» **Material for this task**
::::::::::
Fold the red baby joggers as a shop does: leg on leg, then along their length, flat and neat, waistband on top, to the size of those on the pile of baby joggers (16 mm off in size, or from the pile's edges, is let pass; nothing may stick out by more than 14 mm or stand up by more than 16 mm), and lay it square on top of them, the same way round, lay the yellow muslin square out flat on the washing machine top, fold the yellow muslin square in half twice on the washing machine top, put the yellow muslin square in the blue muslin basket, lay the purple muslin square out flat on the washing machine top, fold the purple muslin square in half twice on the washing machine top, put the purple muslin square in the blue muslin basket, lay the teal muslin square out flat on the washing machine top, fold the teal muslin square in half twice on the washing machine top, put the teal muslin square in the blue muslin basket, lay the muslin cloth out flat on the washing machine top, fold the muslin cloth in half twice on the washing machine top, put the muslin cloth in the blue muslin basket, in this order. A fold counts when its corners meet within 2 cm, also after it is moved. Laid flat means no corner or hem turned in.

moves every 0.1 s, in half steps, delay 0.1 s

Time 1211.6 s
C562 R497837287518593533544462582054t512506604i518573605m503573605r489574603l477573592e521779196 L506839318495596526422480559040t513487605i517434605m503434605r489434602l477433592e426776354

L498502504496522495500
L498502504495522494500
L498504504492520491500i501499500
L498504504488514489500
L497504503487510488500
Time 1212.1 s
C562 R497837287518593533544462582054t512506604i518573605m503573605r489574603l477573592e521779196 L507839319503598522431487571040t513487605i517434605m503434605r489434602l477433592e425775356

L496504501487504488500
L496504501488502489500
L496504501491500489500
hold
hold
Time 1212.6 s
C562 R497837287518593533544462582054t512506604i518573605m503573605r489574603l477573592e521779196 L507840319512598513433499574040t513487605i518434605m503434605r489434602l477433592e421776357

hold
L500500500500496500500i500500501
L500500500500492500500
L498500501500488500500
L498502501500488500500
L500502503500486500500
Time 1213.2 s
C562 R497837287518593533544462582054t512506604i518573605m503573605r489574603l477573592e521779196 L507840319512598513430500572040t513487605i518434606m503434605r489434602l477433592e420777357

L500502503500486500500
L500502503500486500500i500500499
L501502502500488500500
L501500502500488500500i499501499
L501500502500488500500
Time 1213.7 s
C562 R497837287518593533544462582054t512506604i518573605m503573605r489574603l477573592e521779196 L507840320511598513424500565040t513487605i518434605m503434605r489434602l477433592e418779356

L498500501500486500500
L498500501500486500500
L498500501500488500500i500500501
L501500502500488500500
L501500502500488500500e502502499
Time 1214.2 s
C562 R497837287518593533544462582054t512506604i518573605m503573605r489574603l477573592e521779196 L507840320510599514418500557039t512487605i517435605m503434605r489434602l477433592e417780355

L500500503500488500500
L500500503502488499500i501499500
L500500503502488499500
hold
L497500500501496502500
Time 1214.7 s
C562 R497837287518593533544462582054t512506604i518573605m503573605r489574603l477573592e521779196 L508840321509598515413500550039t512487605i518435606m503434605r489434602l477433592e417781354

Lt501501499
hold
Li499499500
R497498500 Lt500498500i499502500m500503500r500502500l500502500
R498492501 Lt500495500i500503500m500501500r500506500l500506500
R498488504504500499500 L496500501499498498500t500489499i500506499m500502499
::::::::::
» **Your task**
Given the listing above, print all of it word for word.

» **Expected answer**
Fold the red baby joggers as a shop does: leg on leg, then along their length, flat and neat, waistband on top, to the size of those on the pile of baby joggers (16 mm off in size, or from the pile's edges, is let pass; nothing may stick out by more than 14 mm or stand up by more than 16 mm), and lay it square on top of them, the same way round, lay the yellow muslin square out flat on the washing machine top, fold the yellow muslin square in half twice on the washing machine top, put the yellow muslin square in the blue muslin basket, lay the purple muslin square out flat on the washing machine top, fold the purple muslin square in half twice on the washing machine top, put the purple muslin square in the blue muslin basket, lay the teal muslin square out flat on the washing machine top, fold the teal muslin square in half twice on the washing machine top, put the teal muslin square in the blue muslin basket, lay the muslin cloth out flat on the washing machine top, fold the muslin cloth in half twice on the washing machine top, put the muslin cloth in the blue muslin basket, in this order. A fold counts when its corners meet within 2 cm, also after it is moved. Laid flat means no corner or hem turned in.

moves every 0.1 s, in half steps, delay 0.1 s

Time 1211.6 s
C562 R497837287518593533544462582054t512506604i518573605m503573605r489574603l477573592e521779196 L506839318495596526422480559040t513487605i517434605m503434605r489434602l477433592e426776354

L498502504496522495500
L498502504495522494500
L498504504492520491500i501499500
L498504504488514489500
L497504503487510488500
Time 1212.1 s
C562 R497837287518593533544462582054t512506604i518573605m503573605r489574603l477573592e521779196 L507839319503598522431487571040t513487605i517434605m503434605r489434602l477433592e425775356

L496504501487504488500
L496504501488502489500
L496504501491500489500
hold
hold
Time 1212.6 s
C562 R497837287518593533544462582054t512506604i518573605m503573605r489574603l477573592e521779196 L507840319512598513433499574040t513487605i518434605m503434605r489434602l477433592e421776357

hold
L500500500500496500500i500500501
L500500500500492500500
L498500501500488500500
L498502501500488500500
L500502503500486500500
Time 1213.2 s
C562 R497837287518593533544462582054t512506604i518573605m503573605r489574603l477573592e521779196 L507840319512598513430500572040t513487605i518434606m503434605r489434602l477433592e420777357

L500502503500486500500
L500502503500486500500i500500499
L501502502500488500500
L501500502500488500500i499501499
L501500502500488500500
Time 1213.7 s
C562 R497837287518593533544462582054t512506604i518573605m503573605r489574603l477573592e521779196 L507840320511598513424500565040t513487605i518434605m503434605r489434602l477433592e418779356

L498500501500486500500
L498500501500486500500
L498500501500488500500i500500501
L501500502500488500500
L501500502500488500500e502502499
Time 1214.2 s
C562 R497837287518593533544462582054t512506604i518573605m503573605r489574603l477573592e521779196 L507840320510599514418500557039t512487605i517435605m503434605r489434602l477433592e417780355

L500500503500488500500
L500500503502488499500i501499500
L500500503502488499500
hold
L497500500501496502500
Time 1214.7 s
C562 R497837287518593533544462582054t512506604i518573605m503573605r489574603l477573592e521779196 L508840321509598515413500550039t512487605i518435606m503434605r489434602l477433592e417781354

Lt501501499
hold
Li499499500
R497498500 Lt500498500i499502500m500503500r500502500l500502500
R498492501 Lt500495500i500503500m500501500r500506500l500506500
R498488504504500499500 L496500501499498498500t500489499i500506499m500502499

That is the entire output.